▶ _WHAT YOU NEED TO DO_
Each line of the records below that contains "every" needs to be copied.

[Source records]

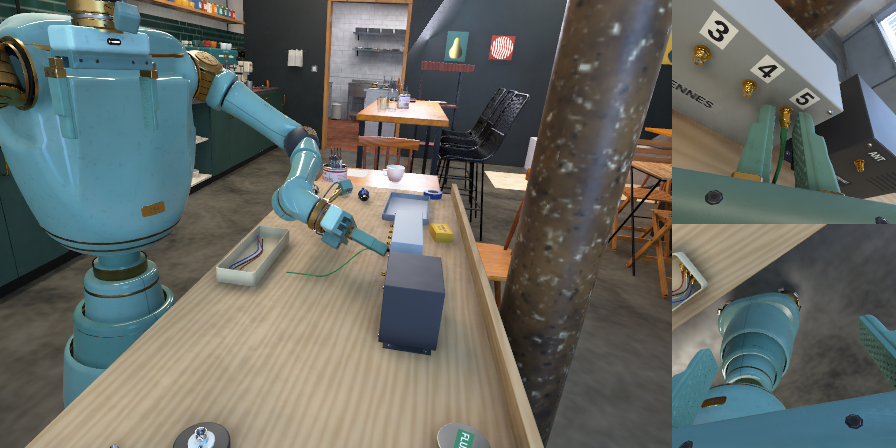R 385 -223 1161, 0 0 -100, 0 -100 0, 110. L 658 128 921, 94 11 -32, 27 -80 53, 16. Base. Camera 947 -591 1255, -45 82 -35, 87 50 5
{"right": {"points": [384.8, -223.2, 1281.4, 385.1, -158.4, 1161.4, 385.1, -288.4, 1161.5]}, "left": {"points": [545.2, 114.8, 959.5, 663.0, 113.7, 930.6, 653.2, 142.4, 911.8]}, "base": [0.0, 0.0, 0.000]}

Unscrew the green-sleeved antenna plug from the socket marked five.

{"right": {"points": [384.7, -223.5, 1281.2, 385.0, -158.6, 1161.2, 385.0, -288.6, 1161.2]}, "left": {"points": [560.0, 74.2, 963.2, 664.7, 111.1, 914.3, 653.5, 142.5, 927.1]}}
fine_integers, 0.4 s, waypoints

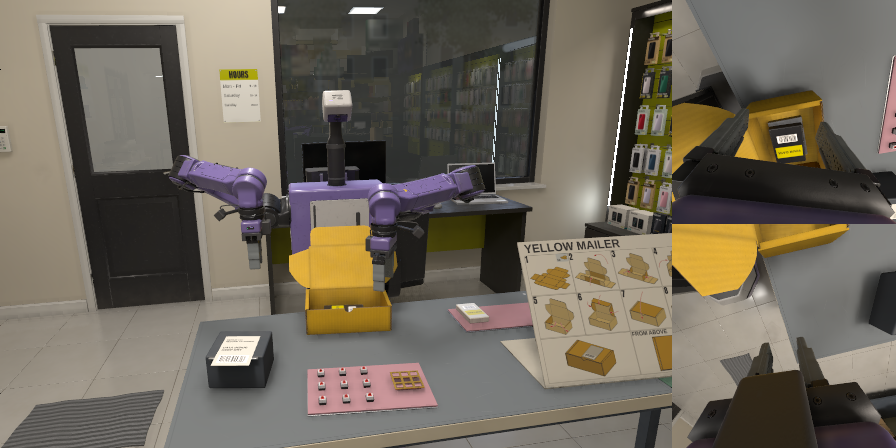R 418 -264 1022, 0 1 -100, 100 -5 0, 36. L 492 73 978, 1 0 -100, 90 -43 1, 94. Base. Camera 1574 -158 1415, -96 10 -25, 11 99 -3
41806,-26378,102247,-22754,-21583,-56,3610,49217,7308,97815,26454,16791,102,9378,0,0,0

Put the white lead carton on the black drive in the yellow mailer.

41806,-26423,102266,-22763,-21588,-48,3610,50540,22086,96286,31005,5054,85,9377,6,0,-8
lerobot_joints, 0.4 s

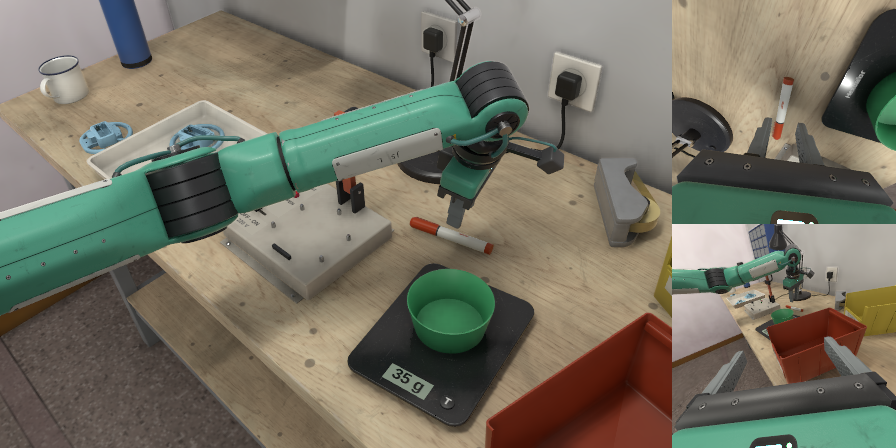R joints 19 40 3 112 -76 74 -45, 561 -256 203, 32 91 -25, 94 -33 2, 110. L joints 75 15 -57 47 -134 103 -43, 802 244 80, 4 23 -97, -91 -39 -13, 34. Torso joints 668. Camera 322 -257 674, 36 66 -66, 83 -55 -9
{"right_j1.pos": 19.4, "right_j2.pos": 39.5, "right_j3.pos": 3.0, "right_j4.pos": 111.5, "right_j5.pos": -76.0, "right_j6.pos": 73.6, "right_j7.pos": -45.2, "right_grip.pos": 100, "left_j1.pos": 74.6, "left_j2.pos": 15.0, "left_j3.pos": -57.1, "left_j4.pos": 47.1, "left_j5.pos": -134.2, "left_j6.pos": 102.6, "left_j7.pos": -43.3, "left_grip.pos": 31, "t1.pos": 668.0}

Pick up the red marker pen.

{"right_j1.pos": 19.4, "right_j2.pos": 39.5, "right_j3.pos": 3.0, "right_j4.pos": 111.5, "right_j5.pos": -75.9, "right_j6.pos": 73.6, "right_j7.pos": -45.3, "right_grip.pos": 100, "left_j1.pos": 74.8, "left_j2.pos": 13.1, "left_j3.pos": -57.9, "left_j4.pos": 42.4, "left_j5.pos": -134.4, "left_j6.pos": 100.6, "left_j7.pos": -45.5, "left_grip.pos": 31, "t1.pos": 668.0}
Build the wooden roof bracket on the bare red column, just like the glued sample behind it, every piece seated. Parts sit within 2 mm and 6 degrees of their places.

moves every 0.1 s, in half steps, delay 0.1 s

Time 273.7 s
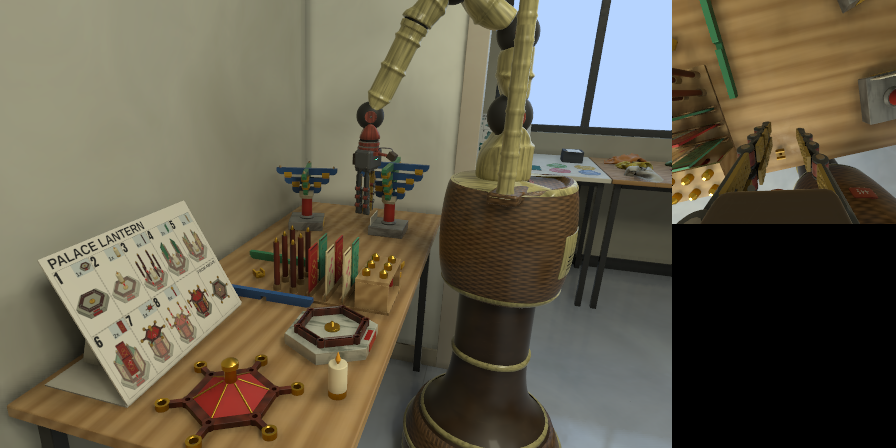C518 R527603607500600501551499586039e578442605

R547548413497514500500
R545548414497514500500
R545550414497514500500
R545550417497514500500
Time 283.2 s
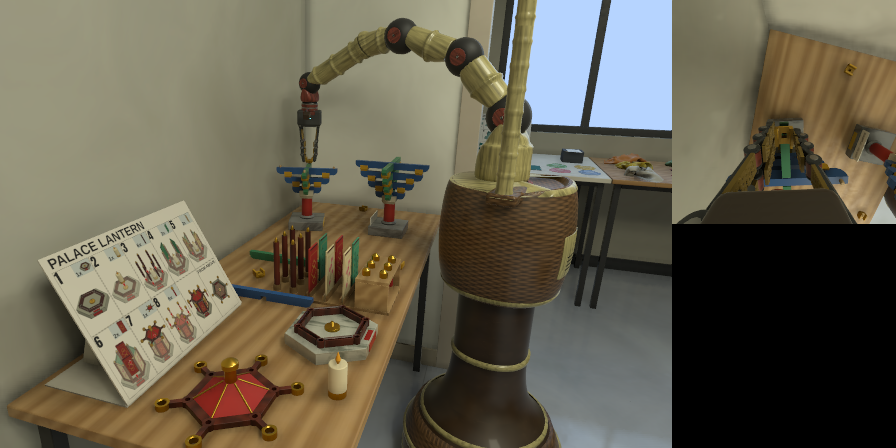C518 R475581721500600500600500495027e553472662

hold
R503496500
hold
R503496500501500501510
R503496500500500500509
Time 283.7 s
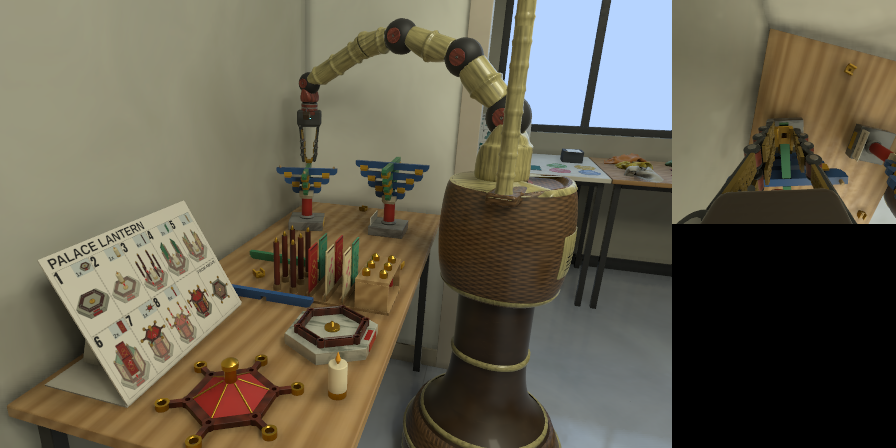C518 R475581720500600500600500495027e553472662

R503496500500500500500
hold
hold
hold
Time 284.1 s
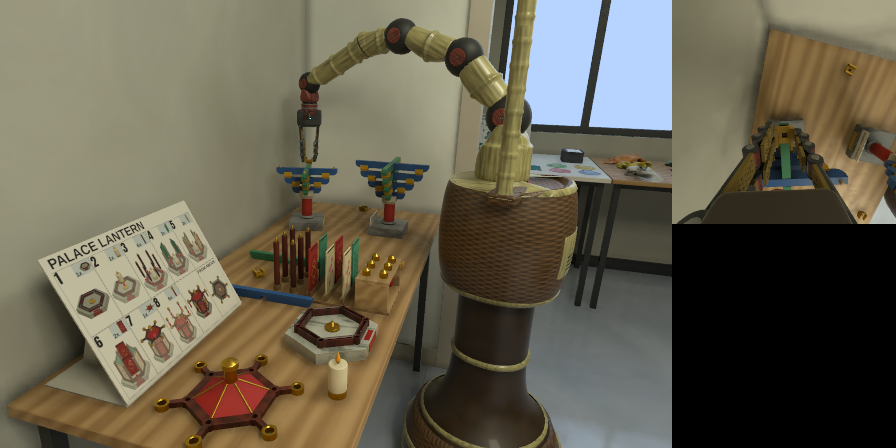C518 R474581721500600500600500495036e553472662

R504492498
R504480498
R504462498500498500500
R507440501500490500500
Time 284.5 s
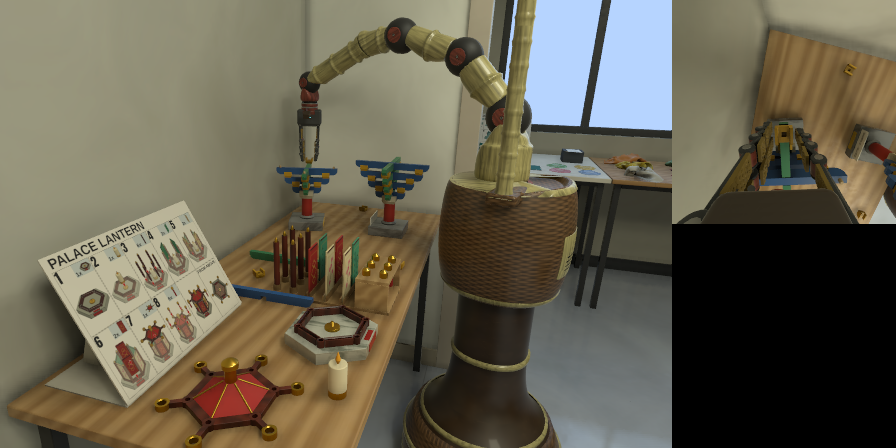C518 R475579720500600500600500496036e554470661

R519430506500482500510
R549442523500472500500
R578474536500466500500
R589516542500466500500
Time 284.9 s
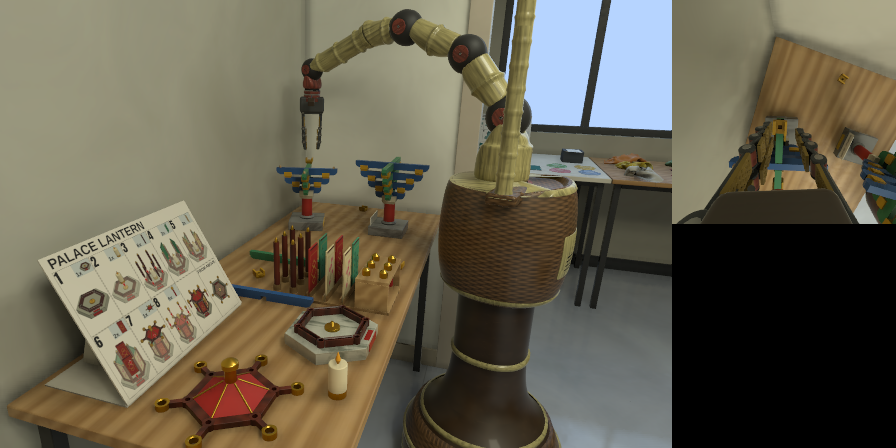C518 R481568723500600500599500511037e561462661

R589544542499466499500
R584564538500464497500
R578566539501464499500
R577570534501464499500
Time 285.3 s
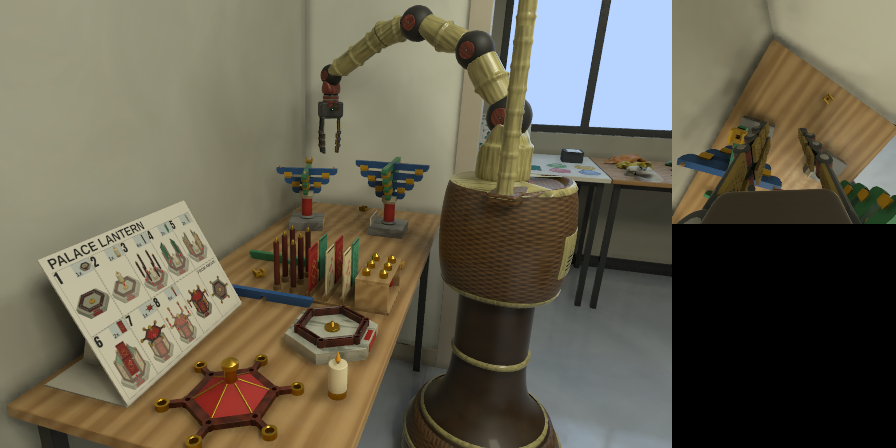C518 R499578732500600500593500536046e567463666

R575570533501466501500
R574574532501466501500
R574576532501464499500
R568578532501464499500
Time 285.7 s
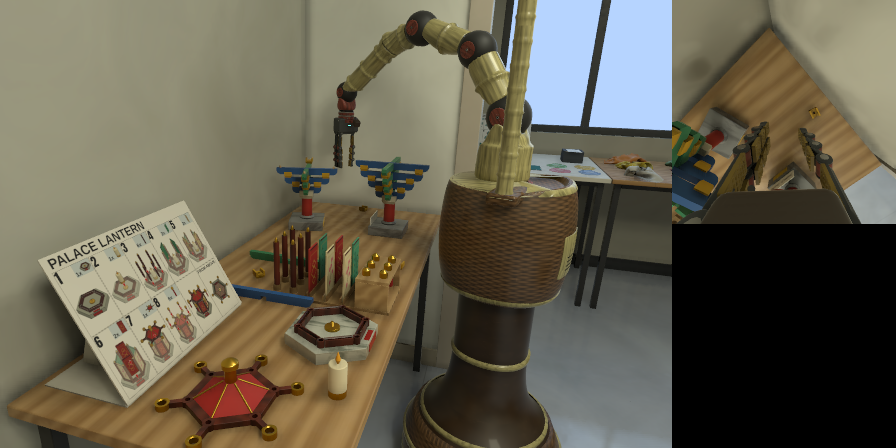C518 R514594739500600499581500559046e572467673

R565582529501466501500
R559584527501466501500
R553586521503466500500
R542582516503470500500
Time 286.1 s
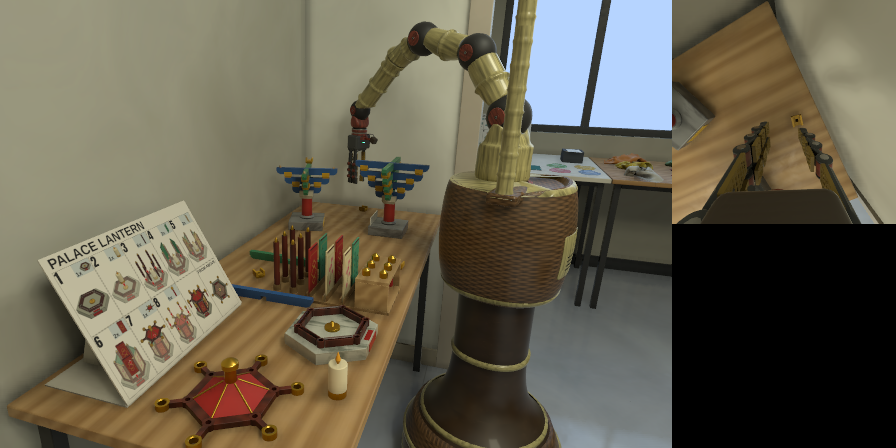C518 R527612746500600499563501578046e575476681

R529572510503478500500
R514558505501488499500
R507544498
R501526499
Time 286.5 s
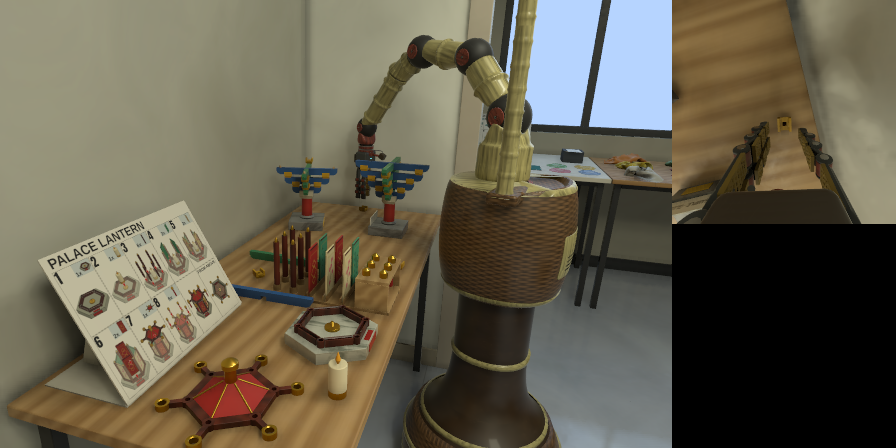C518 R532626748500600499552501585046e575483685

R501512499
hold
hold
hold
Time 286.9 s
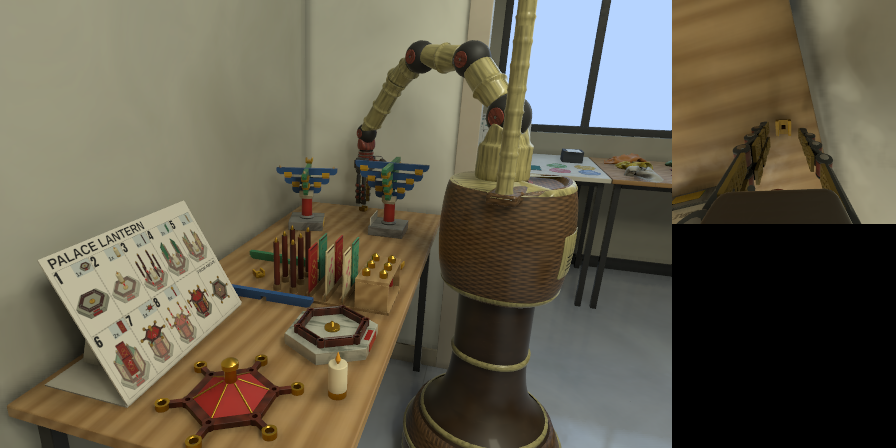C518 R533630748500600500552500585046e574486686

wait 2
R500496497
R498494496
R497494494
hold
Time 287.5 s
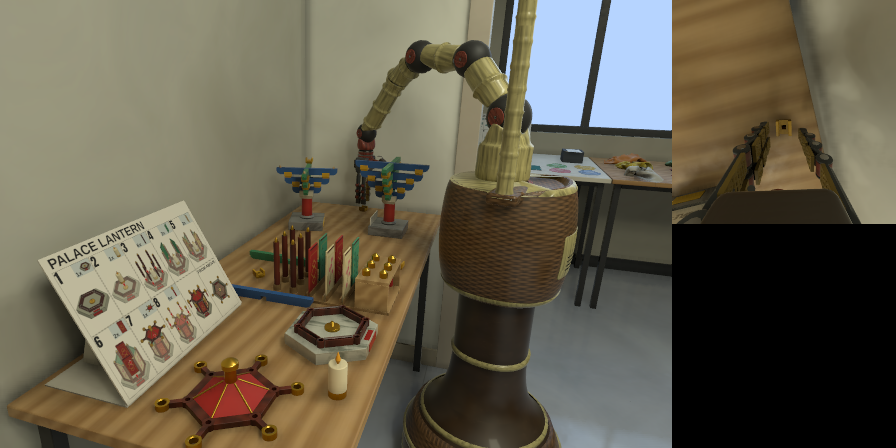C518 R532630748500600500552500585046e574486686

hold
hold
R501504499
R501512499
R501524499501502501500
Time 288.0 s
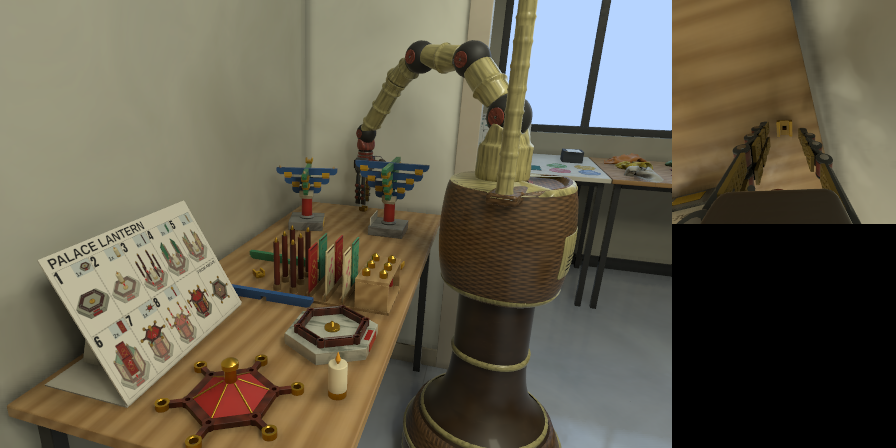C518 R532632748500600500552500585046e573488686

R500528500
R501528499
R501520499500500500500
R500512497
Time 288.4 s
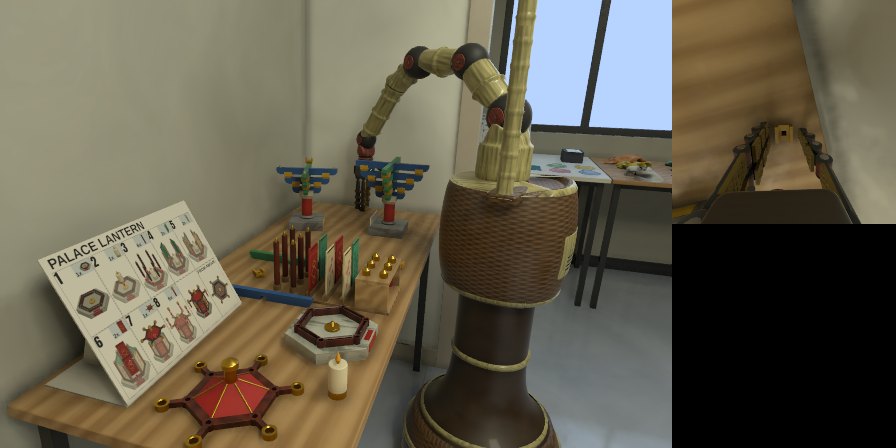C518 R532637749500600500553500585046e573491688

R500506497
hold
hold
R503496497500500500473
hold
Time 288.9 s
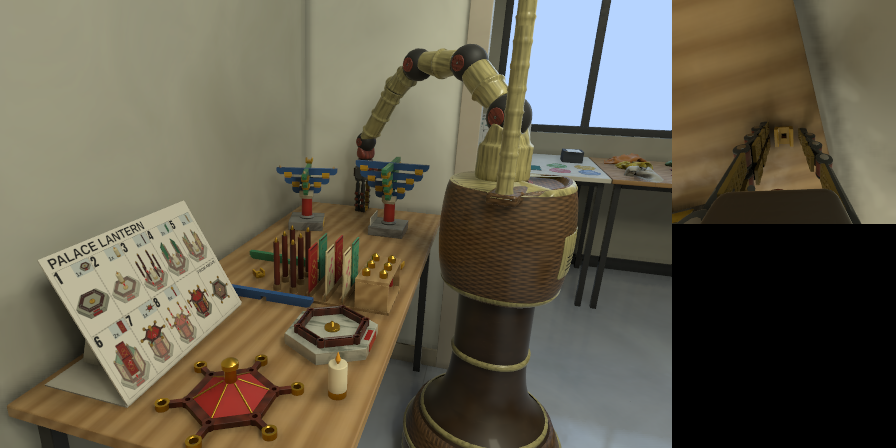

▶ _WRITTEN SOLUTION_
Build the wooden roof bracket on the bare red column, just like the glued sample behind it, every piece seated. Parts sit within 2 mm and 6 degrees of their places.
moves every 0.1 s, in half steps, delay 0.1 s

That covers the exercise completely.